С одной стороны – они сторонники всяческих свобод, в том числе политических, религиозных, правовых, выступающие против каких бы то ни было ограничений на свободу вероисповедания, политической и экономической деятельности. С другой стороны они жестко привержены ценностям традиционного общества и Ислама. И данная постановка проблемы выводит нас на вопрос, сформулированный в начале материала: возможен ли синтез либерализма, исламского реформаторства и кавказского традиционализма?

То, что либерализм в современном мире способен принимать различные обличия – вполне очевидно. Наш мир увидел и классический либерализм, и нео-либерализм, и консервативный либерализм, и национал-либерализм, и социал-либерализм, и японский либерализм, и израильский либерализм, и даже христианский и исламский либерализм. Так почему бы ему не увидеть кавказский либерализм, совмещающий в себе ориентацию на права и свободы классического либерализма с приверженностью кавказским и исламским нравственным ценностям и идеалам социальной справедливости?

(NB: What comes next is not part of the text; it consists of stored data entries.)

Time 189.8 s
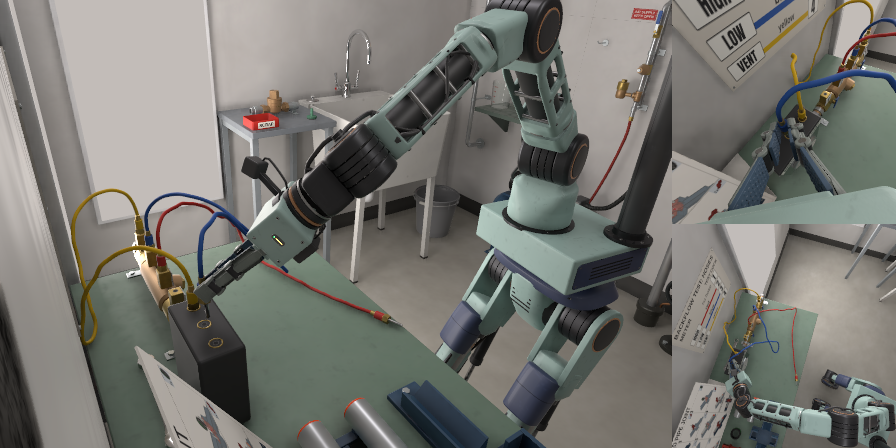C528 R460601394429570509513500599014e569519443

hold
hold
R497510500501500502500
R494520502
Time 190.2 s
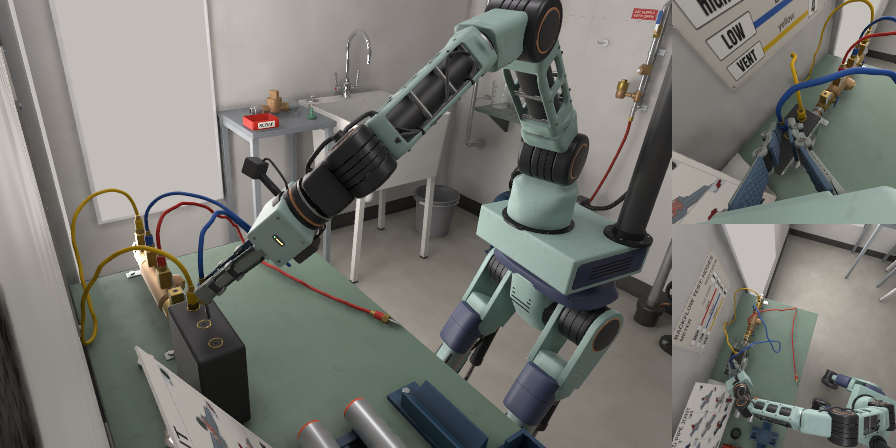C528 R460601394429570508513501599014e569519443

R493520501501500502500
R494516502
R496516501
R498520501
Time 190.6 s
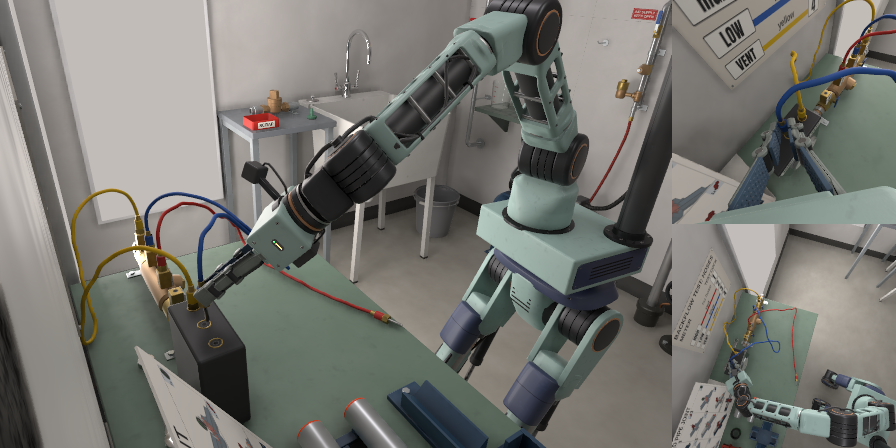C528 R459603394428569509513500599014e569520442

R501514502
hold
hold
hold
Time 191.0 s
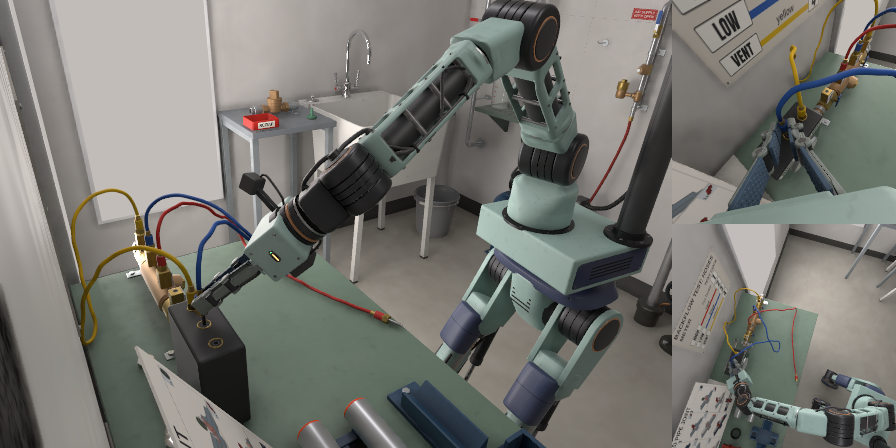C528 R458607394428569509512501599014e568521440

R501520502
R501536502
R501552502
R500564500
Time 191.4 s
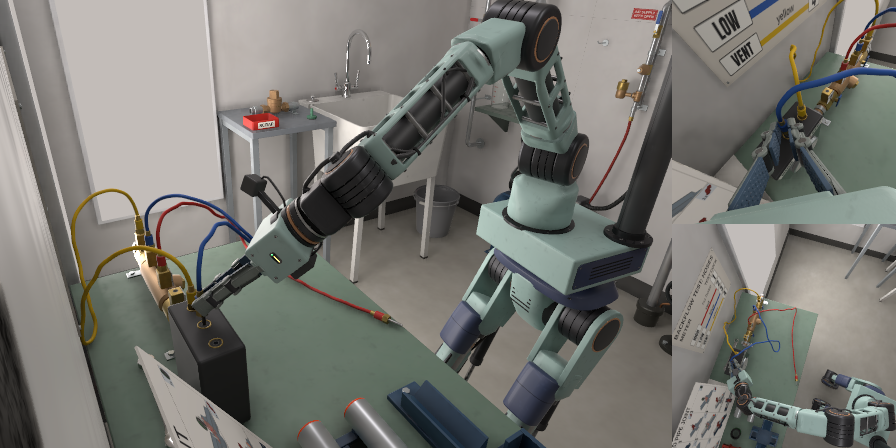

С точки зрения исламского права приверженность мусульман правам и свободам человека уже давно обоснована, и подробно останавливаться на ней перед данной аудиторией не имеет особого смысла. Но возникает проблема теоретического вписания этой идеологической конструкции в современное либеральное политико-идеологическое поле. Наиболее интересной в этом случае выглядит концепция консервативного либерализма, основные постулаты которого разрабатывались еще в трудах русских философов, и о котором еще в середине 50-х годов прошлого века Виктор Леонтович писал, как о «единственно настоящем либерализме для России».

Как уже об этом писано-переписано, данная разновидность либерализма выражается в синтезе основных идей традиционного либерализма – свобод и прав личности – и консерватизма – порядка, сильной государственной власти, религиозно-нравственных традиций. Этот ценностный набор являет нам как раз то, за сохранение чего сегодняшняя кавказская молодежь готова идти под пули и убивать своих идеологических оппонентов. Только обосновывают они с точки зрения исламских источников – Корана, как Слова Всевышнего, и Сунны, как предания Пророка Мухаммада.

Для кавказского традиционалистского дискурса, а также для исламского реформаторства, который, как известно, выступает за социальную, политическую, экономическую модернизацию при одновременном сохранении традиционных ценностных основ мусульманского общества, весьма интересной выглядит и концепция «охранительного либерализма» русского философа Бориса Чичерина. Заключается она в «гармоническом соглашении духовных основ общества» и «четырех основных союзов человеческого общежития» – семьи, гражданского общества, религии и государства.

Другой русский философ Петр Струве в своих трудах обосновывал одновременно и абсолютную самоценность свободы личности и ее прав, и их «замыкание» на религиозно-нравственных ценностях. К примеру, Струве, описывая либерально-консервативное мировоззрение Александра Пушкина, особо отмечал синтез «национальной силы и государственной мощи» России, как ценность «земной силы и человеческой мощи, склоняющейся перед неизъяснимой тайной Божьей, как мера собственного самоограничения и самообуздания…»

Перефразируя этот постулат на кавказский лад, можно вывести формулу кавказского консервативного либерализма в терминах того же Струве и Пушкина – это «синтез вековой любви к свободе, национальной силы, государственной мощи, склоняющихся перед тайной Божьей». Какой из кавказцев не подпишется под этой формулой? Тем более, учитывая тот факт, что возможность данного синтеза для самих мусульман уже много лет назад обоснована как с позиций первоисточников исламского права, так и с позиций традиционных ценностей кавказского общества.